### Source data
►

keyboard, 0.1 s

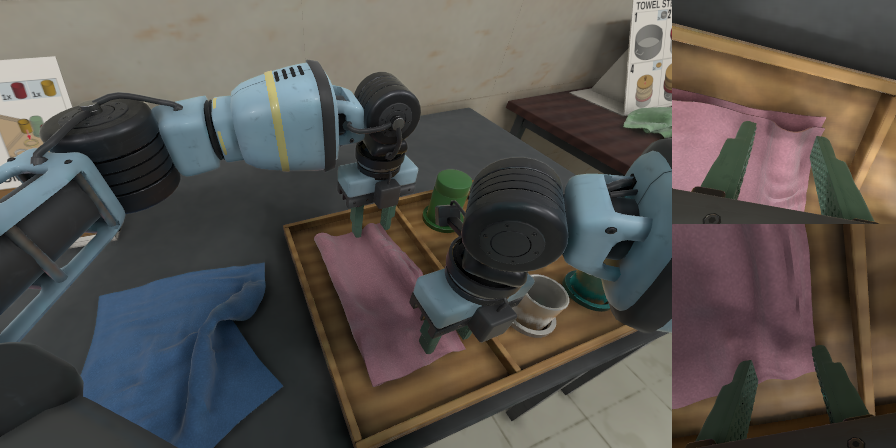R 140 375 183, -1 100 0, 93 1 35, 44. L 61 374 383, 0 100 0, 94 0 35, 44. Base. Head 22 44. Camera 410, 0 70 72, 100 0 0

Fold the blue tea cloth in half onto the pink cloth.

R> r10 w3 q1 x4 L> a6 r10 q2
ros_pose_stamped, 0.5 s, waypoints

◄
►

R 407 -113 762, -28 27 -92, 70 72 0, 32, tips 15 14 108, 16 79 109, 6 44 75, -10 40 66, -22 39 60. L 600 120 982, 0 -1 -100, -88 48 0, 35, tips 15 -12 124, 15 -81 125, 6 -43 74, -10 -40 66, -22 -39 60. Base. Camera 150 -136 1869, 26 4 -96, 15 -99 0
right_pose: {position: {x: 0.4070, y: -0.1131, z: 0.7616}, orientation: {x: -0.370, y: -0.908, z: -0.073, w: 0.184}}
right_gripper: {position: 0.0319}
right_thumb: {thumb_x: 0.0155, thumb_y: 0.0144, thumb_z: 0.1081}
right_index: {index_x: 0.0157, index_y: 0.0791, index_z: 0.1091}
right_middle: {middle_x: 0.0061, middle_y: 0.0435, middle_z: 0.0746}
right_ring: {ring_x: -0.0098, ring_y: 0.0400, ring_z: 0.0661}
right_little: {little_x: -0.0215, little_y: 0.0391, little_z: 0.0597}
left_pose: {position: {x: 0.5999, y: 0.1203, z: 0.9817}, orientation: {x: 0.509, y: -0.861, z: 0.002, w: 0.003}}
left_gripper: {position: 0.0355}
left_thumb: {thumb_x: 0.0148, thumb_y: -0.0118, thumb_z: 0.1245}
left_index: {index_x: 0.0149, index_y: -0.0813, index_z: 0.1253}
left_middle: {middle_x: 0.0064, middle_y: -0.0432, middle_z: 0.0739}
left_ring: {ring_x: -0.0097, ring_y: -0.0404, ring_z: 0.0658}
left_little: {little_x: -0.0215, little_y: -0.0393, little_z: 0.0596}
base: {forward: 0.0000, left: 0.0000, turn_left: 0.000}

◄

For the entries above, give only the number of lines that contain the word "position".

4